We computed optimal denoisers by optimizing SURE over the coefficients of the bumps basis, a method which we will refer to as SUREbumps. For the orthonormal case, we optimize (16), which is equivalent to (14). For the overcomplete (undecimated) case, we considered estimators optimized in the subband domain using (16) as well as estimators optimized in the image domain using (14). Fig. 2 shows a comparison of typical shrinkage functions that result from image-domain and subband-domain optimization. Roughly speaking, optimization in the image domain produces stronger suppression of small coefficients, along with preservation (or even boosting) of coefficients of moderate magnitude. That is, we may view the estimator as performing a type of sparsification, as suggested in [7] and [21]: lower-amplitude coefficients are suppressed, but medium-amplitude coefficients are boosted in order to compensate for the loss of signal energy. The boosting of mid-amplitude coefficients is also consistent with the findings of [13], in which linearly parameterized marginal shrinkage functions applied to an overcomplete block DCT representation were optimized for image-domain MSE by training on an ensemble of clean images.

Fig. 2.

Example shrinkage functions, x̂(y) = y + yΣg_θ(y), for various subbands of an undecimated Haar decomposition, as optimized for SURE in the subband domain (dashed line) and in the image domain (solid line). For midrange bands (a)–(c), the image-domain estimation functions show more shrinkage of low amplitude coefficients, with a compensatory amplification of midrange values. The high frequency band (d) shows more shrinkage. Note that all functions are equal to the identity for large values, beyond the location of the last bump.

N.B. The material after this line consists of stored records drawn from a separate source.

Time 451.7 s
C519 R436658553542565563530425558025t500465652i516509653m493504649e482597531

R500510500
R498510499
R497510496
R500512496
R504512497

Fig. 3 shows a comparison of PSNR performance of three methods, across nine test images [12] and a wide range of noise levels. Consistent with the proof of Section II, and with empirical results of previous literature, we see that optimizing the denoiser in the subbands of the undecimated basis leads to significant improvement (typically 1.5 dB) over the orthonormal basis. Optimizing in the image domain leads to additional improvement (typically 0.5 dB).

Fig. 3.

Comparison of denoising results for scalar SUREbumps denoisers. Each group of lines (indicated by gray regions) shows results for one type of estimator. Each line within a group indicates improvement in PSNR, as a function of input PSNR, for one of nine denoised test images [12]. All results are shown relative to those of SUREbumps applied to undecimated Haar wavelets, optimized in the subband domain (dotted line). Bottom group: SUREbumps applied to orthogonal Haar wavelets. Top group: SUREbumps applied to undecimated Haar wavelets, optimized for image-domain MSE.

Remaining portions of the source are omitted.